Читателю, более или менее знакомому с бергсоновской философией в целом, настоящая книга могла бы показаться неким «переходом в иной род»,
настолько неожиданной предстает её тема на фоне общего проблемного поля всех предыдущих работ философа. Уже с первой книги 1889 года «Опыт о непосредственных данных сознания» и во всех последующих сочинениях интерес его не выходил за рамки психологической и биологической топики; чем он приобрел себе всемирную известность и славу, так это знаменитой «Творческой эволюцией» с её elan vital и интуицией. Даже программное сочинение 1903 года «Введение в метафизику» держалось по существу на всё тех же диспозитивах: непосредственное постижение жизни против всяческих суррогатов интеллектуального умствования. Биологизм интуитивной философии настолько открыто выставлял свои претензии на абсолютность, что его морально–ценностная нейтральность бросалась в глаза; в критических оценках бергсонианства этому пункту отводилось едва ли не доминирующее значение, нашедшее драстическое выражение в следующей формулировке Рихарда Кронера: «Творческая эволюция производит негодяев в таком же количестве, если не в большем, как и героев, а преступление является таким же неповторимым фактом, как и художественное творчество»[128]. Очевидно именно под влиянием этого обстоятельства уже престарелый философ взялся за новый монументальный труд по традиционной тематике «второй философии», долженствующий отвести все обвинения в пренебрежении ценностной стороной жизненных процессов и вывести чистый «витализм» собственного мировоззрения в гуманитарное измерение. «Два источника морали и религии», увиденные в такой перспективе, представляют собой в целом бергсоновской философии своего рода культурфилософскую параллель к его философии жизни.

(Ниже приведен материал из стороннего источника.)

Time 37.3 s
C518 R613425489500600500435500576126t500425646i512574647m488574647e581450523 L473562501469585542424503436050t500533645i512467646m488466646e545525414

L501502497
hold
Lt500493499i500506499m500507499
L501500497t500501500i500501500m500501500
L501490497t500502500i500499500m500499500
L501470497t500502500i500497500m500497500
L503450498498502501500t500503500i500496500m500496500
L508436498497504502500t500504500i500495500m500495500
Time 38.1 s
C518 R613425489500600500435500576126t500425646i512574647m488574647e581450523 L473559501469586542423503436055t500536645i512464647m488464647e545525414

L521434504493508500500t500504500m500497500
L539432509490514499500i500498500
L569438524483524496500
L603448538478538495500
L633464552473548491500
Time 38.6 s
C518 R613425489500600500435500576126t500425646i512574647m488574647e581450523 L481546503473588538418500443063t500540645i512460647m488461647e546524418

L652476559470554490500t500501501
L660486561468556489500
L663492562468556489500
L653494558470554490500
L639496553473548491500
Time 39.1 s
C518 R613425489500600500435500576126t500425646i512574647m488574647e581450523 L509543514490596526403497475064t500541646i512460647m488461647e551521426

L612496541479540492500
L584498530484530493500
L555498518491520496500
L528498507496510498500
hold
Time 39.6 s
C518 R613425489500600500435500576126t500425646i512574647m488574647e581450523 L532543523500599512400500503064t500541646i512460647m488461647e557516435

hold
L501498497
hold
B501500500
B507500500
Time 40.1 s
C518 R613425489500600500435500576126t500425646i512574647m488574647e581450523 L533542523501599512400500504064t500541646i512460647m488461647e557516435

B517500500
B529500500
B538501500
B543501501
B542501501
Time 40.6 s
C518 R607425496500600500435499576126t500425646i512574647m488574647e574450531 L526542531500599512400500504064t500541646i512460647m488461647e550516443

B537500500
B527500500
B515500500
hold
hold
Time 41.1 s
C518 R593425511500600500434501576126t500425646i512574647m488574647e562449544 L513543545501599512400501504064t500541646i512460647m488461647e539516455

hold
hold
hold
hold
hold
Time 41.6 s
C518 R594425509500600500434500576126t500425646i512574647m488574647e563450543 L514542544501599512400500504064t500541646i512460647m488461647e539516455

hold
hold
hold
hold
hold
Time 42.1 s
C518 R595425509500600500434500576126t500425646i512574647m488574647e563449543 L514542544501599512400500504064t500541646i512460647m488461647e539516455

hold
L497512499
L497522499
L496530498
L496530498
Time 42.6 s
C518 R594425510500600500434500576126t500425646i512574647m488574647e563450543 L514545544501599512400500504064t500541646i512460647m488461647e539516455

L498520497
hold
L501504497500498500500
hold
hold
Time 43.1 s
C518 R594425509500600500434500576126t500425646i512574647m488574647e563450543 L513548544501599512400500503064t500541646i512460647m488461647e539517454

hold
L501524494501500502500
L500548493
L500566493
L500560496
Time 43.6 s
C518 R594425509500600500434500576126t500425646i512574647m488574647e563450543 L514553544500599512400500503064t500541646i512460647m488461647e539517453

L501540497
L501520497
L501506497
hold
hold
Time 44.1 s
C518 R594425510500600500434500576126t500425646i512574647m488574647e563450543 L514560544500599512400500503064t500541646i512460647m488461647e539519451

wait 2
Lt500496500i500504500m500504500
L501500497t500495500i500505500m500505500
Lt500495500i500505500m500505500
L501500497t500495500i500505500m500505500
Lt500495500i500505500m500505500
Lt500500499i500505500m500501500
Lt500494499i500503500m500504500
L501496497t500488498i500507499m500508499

Можно было бы поставить вопрос от обратного: чем была бы бергсоновская философия без этого позднего tour de force?
Ибо дело шло не только о ценностном нейтралитете «жизненного порыва», но и — возможно, в первую очередь — о его почти что шокирующей ограниченности. Шутка ли сказать, но наиболее решающие доводы «Творческой эволюции» против механизирующего интеллекта и в пользу интуиции заимствованы из… энтомологии; насекомым знаменитого Фабра принадлежит здесь честь оспаривать и посрамлять homo sapiens. Возникает подозрение, что жизнь (не понятие жизни, а еёнепосредственная данность) позволяет обнаруживать себя во всех организмах, кроме человеческого, ибо (бергсонианский) человек, в отличие от желтокрылого сфекса, оттого и не способен жить сообразно «Творческой эволюции», что над ним тяготеет проклятие картезианского греха, именно: он не живет, а думает, что живет, или, говоря каузально: он думает, что живет, ergo, он не живет вовсе. Ибо жизнь, согласно красочной характеристике «Творческой эволюции», это «вспышка фейерверка среди угасающих и падающих остатков его»[129]. Мыслить жизнь значило бы, таким образом, мыслить саму вспышку; но поскольку наше мышление есть мышление угасающих или вовсе погасших остатков фейерверка (понятий), то мышление и жизнь оказываются несоизмеримыми и даже противопоказанными, столь же противопоказанными, как, скажем, инстинкт и расчет. Очевидно, что философу, мыслящему эту несовместимость, не оставалось иного выбора, как спасаться от культуры на пастбищах руссоизма либо преодолевать собственную мыслебоязнь — но тогда уже не в ущерб жизни, а в наивысшее её подтверждение. Задача сводилась, таким образом, к тому, чтобы любой ценой засвидетельствовать признаки жизни и в делах человеческих под знаком следующей совершенно асимметричной коррекции картезианства: Homo sum, ergo vivo. Книга «Два источника морали и религии» не преследует, собственно, никакой иной цели: философии жизни приходится здесь не потесниться для философии культуры, но преобразиться в неё.